Global consulting firm Accenture announced Thursday that it expects third-quarter revenue to fall short of Wall Street predictions as corporate clients reduce spending on major technology projects. The Dublin-based company's stock dropped 3% in early trading following the announcement.

Global technology consulting firm Accenture announced Thursday that its upcoming quarterly revenue projections fall short of Wall Street expectations, citing corporate clients’ hesitancy to invest in major information technology overhaul projects during uncertain economic times.
Following the announcement, stock prices for the Dublin-based consulting giant dropped 3% during pre-market trading sessions.
Economic headwinds have created obstacles for Accenture, as business customers postpone extensive digital modernization initiatives while prioritizing budget management and shorter-term projects instead of comprehensive system upgrades.

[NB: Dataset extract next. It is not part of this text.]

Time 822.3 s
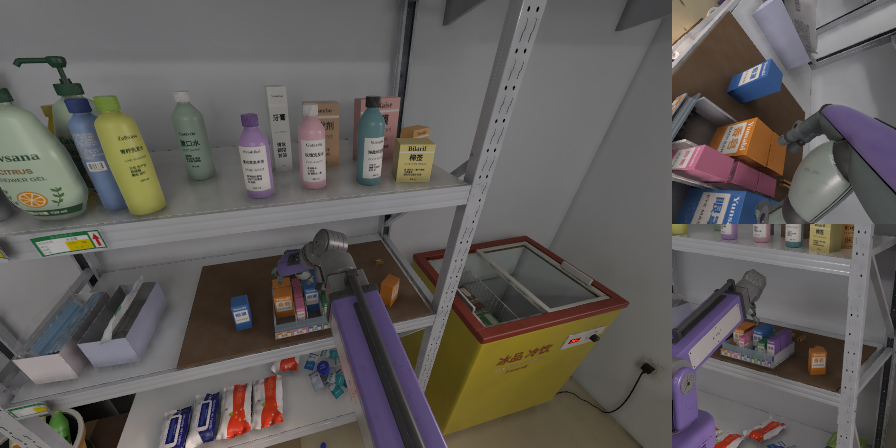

For its fiscal third quarter, Accenture anticipates revenue ranging from $18.35 billion to $19.00 billion. The middle point of this projection sits below the $18.72 billion average prediction from Wall Street analysts, based on LSEG data compilation.
During the second quarter, the company’s revenue climbed 8% to reach $18.04 billion, surpassing analyst predictions of $17.84 billion.
The technology firm posted earnings of $2.93 per share, an increase from the $2.82 per share recorded during the corresponding quarter in the previous year.
Contract bookings, which indicate potential future revenue streams, increased 6% to $22.1 billion throughout the second quarter period.